FinTech companies' business model for digital payments provides customers with the convenience of making contactless payments for a small fee, which is usually passed on to merchants in the form of a merchant discount rate (MDR). These payment platforms also generate revenue from the sale of third party financial services to their customers.
Since there are always innovations in e-wallet application development, the cashless future looks very promising. Examples of e-wallets that are successful in the market include: Google Wallet.
Peer-to-Peer Lending (P2P )
As the Fintech software development market has grown, so have lending platforms. This is where you can differentiate lending platforms and P2P (peer-to-peer) lending.
Through peer-to-peer lending, you can borrow money directly from other people, without intermediaries and financial institutions. People can earn interest on the money they lend to others through this model. By providing such connections, FinTech software companies can earn money.
Getting better returns than what is offered in the debt market is possible with this model, as it simplifies lending for investors.

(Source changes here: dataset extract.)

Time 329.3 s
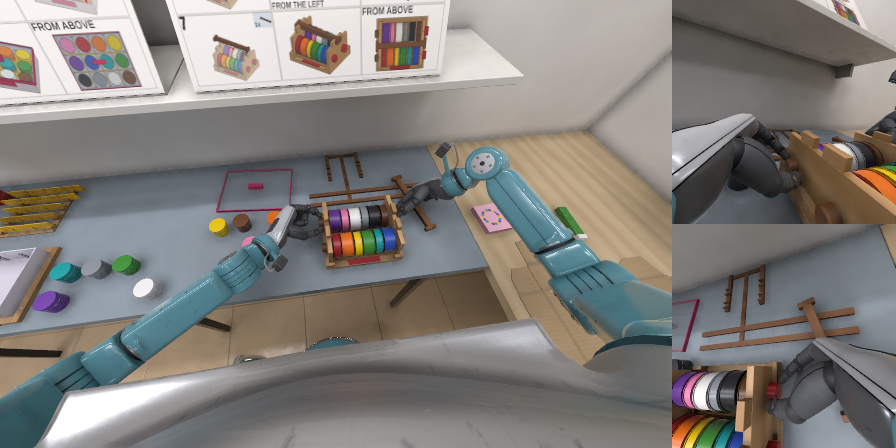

By building a platform that can match different lenders with borrowers, and charge fees from payment processing, FinTech software companies can help streamline the commercial lending space.
There are many apps that provide financial planning or management solutions for borrowing money, but there is still room for more.
Subscription Fees and Freemium Packages
The monetization model brings money straight out of the pocket of the consumer (end user). Whether on a monthly, quarterly or annual basis, FinTech charges users a certain amount as a subscription fee. This app monetization model is especially effective for Fintech, as free trials allow users to try the product before paying a premium.
Another strategy is 'Freemium', in which FinTech gives users limited feature access to FinTech applications for an unlimited period of time. However, for features that provide more value, users must pay a subscription fee.
Some FinTechs have the option to charge a flat fee, which is also known as a transactional approach. With this approach, the FinTech company earns revenue every time a user makes a transaction. Fees vary from 1% to 4% per transaction.